松屋長春の和菓子便り
尾張稲沢の和菓子店、松屋長春の毎日を皆様にお届けします。 末長くお付き合いをよろしくお願いいたします。
桜花の散るころ
桜が愛される理由は、その美しさがまず第一にあるでしょう。
もう一つの理由に、とても短い期間に栄枯盛衰がギュッと凝縮されているところも挙げられるのではないかと私は考えています。
桜はとても、か弱い花。
一雨きたら一気に花びらを落とし、春風が通り抜たなら、花弁は一緒に棚引いて、風の赴くままにハラハラと舞い散ってしまいます。
ついこの間、まだ蕾だったものが満開を迎えて、今はサヨナラの時を今かいまかと待ち構えるばかりであります。
桜の歩幅に合わせるように、松屋長春の羽二重餅製の生菓子も散り行く桜花の焼印へとかわりました。

美しくも儚い桜。
昔の人々は桜を己の人生に重ね合わせていたのかもしれません。
水温む
3月半ば頃の季語で「水温む」という言葉がありますが、この季語の意味はだんだん春めいてきて冷たく感じた水もどことなく温かく感じる、そんな意味合いであります。

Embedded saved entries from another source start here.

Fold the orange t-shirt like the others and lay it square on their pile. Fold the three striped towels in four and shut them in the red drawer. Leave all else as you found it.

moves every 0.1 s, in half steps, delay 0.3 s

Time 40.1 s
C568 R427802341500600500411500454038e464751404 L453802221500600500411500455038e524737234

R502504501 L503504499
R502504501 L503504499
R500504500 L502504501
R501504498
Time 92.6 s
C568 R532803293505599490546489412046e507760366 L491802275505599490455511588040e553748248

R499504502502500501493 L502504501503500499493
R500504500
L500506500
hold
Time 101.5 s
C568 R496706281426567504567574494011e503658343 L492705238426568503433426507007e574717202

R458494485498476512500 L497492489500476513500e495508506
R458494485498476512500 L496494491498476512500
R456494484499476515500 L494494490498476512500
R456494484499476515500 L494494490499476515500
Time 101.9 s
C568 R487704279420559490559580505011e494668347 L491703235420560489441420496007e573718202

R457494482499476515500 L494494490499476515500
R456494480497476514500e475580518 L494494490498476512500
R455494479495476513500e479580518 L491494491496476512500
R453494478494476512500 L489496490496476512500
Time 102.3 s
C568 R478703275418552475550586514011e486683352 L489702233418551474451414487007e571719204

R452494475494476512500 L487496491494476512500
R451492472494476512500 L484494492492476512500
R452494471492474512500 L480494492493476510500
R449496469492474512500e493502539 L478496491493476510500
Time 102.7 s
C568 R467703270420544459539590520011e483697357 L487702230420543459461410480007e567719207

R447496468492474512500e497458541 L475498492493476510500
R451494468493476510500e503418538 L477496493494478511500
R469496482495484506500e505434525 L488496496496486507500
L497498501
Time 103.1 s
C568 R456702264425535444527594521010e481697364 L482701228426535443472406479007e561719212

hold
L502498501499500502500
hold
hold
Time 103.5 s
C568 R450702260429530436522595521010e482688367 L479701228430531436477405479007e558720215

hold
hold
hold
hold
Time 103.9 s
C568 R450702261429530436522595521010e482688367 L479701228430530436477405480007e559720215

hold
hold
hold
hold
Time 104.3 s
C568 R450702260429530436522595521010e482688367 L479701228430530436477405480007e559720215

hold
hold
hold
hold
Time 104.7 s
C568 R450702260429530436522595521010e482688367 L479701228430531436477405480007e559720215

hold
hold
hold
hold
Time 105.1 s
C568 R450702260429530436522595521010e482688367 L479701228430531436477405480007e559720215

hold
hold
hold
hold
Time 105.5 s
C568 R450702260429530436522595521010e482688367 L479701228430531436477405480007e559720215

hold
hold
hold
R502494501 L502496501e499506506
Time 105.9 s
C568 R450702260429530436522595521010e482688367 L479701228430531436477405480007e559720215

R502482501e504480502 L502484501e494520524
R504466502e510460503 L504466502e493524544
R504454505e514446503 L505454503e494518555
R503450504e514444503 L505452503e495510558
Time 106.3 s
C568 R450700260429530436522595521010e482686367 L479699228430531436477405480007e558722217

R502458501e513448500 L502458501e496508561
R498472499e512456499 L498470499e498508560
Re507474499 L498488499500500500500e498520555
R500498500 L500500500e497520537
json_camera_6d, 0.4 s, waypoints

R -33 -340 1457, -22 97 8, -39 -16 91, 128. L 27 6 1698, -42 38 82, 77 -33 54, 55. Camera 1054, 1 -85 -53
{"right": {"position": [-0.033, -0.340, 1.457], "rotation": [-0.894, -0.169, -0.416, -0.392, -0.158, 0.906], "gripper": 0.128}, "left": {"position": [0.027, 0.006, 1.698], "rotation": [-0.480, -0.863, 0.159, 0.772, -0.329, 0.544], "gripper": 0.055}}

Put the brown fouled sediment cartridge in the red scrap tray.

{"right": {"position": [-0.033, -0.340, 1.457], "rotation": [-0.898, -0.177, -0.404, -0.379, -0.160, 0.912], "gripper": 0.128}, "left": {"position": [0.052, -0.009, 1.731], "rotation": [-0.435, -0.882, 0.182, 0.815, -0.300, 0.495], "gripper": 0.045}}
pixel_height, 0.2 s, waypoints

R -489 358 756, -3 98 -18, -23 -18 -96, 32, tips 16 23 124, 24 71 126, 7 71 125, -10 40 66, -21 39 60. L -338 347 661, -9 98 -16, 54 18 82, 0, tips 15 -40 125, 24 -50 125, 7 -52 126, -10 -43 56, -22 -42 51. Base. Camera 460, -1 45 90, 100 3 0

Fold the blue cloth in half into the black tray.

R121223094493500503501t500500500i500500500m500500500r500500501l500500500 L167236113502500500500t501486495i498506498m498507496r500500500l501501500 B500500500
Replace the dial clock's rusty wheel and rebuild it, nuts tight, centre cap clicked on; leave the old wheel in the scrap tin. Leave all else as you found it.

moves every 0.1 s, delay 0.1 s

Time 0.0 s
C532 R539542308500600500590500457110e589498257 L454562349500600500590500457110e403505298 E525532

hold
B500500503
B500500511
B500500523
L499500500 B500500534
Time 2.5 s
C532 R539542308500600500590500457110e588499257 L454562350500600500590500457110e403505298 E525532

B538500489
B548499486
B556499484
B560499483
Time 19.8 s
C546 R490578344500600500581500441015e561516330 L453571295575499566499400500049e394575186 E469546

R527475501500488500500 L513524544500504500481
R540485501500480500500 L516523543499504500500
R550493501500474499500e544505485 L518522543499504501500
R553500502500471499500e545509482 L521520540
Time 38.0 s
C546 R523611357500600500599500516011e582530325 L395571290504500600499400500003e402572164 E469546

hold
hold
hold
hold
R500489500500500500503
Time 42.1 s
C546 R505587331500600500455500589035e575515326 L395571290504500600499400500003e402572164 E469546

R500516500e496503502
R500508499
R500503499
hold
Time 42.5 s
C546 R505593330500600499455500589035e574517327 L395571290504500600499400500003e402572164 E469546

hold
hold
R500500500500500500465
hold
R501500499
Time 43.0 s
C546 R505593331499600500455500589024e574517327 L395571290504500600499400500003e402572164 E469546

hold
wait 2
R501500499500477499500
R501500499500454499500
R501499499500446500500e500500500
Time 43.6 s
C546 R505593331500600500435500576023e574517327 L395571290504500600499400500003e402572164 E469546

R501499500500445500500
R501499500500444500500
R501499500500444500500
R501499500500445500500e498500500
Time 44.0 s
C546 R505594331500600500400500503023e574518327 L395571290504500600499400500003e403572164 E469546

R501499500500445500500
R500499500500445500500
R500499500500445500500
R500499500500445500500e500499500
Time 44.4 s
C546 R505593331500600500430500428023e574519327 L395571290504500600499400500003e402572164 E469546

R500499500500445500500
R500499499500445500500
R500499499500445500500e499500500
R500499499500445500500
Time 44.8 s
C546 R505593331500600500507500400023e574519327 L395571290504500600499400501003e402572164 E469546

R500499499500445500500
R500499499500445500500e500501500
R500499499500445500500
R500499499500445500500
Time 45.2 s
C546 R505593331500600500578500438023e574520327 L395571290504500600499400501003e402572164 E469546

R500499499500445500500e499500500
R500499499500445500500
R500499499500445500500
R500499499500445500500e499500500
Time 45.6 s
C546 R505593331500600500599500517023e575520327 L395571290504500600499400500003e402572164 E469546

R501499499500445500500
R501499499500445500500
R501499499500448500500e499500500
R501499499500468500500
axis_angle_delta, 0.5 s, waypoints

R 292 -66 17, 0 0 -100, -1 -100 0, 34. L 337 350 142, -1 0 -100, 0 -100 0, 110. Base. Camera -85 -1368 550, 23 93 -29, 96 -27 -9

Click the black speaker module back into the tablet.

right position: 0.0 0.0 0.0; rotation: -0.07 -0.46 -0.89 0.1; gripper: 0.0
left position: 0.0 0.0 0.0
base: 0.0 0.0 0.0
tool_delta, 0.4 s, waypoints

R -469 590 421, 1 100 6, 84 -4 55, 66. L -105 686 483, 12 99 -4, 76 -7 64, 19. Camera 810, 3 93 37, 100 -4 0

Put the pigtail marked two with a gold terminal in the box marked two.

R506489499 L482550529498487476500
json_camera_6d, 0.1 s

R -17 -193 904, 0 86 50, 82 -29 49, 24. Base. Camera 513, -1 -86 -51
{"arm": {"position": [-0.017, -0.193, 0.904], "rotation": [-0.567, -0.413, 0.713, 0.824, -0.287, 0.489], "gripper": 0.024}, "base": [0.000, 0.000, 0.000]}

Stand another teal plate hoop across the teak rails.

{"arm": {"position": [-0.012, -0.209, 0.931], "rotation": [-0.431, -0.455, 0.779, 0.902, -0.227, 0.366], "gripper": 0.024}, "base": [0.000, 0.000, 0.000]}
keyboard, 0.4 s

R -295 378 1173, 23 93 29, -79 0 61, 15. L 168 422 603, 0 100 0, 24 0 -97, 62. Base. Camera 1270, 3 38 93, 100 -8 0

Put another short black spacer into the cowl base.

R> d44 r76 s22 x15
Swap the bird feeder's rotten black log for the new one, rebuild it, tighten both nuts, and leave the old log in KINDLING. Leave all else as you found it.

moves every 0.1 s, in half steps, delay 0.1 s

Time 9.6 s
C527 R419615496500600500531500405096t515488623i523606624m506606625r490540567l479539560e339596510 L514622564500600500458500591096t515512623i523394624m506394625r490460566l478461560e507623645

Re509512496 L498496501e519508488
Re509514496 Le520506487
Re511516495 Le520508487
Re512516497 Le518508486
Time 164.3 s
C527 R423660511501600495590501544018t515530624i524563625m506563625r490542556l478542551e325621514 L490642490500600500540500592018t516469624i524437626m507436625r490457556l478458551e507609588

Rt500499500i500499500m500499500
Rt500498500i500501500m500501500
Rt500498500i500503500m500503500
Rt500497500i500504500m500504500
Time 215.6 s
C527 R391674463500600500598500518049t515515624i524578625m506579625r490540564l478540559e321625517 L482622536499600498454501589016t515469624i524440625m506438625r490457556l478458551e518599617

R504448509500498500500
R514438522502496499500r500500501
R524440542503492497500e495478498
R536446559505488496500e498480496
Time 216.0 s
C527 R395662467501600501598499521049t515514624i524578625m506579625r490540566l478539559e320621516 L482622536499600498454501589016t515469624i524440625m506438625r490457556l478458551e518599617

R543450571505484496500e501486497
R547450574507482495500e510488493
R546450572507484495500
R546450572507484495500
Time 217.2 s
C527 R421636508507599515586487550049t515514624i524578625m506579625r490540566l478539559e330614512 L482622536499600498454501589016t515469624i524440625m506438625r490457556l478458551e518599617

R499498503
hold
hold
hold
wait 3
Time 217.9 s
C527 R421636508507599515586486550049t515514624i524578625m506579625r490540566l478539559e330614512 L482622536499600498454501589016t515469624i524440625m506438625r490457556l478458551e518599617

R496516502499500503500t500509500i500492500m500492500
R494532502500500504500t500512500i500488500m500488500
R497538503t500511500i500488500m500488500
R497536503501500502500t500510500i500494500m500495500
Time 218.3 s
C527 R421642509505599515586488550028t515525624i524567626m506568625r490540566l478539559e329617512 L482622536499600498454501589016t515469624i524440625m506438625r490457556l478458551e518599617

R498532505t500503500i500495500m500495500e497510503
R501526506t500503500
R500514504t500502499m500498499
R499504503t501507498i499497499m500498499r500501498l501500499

実際には川の水もまだ雪代が残っていたりで、全く温かくはなっていないのが現実でありますが、ポカポカ陽気の日がとても多くなってきた今、ちょうどこの「水温む」がピッタリしっくりとくるようになってきたのではないでしょうか?
4月に入って、季語としては少し過ぎた感がありましょうが、ジャストタイミングとしてこの和菓子をドロップしたところです。

「水温む」と銘打ってお店に並べました。
羽二重餅製の生菓子です。中は丹波大納言小豆の粒あんです。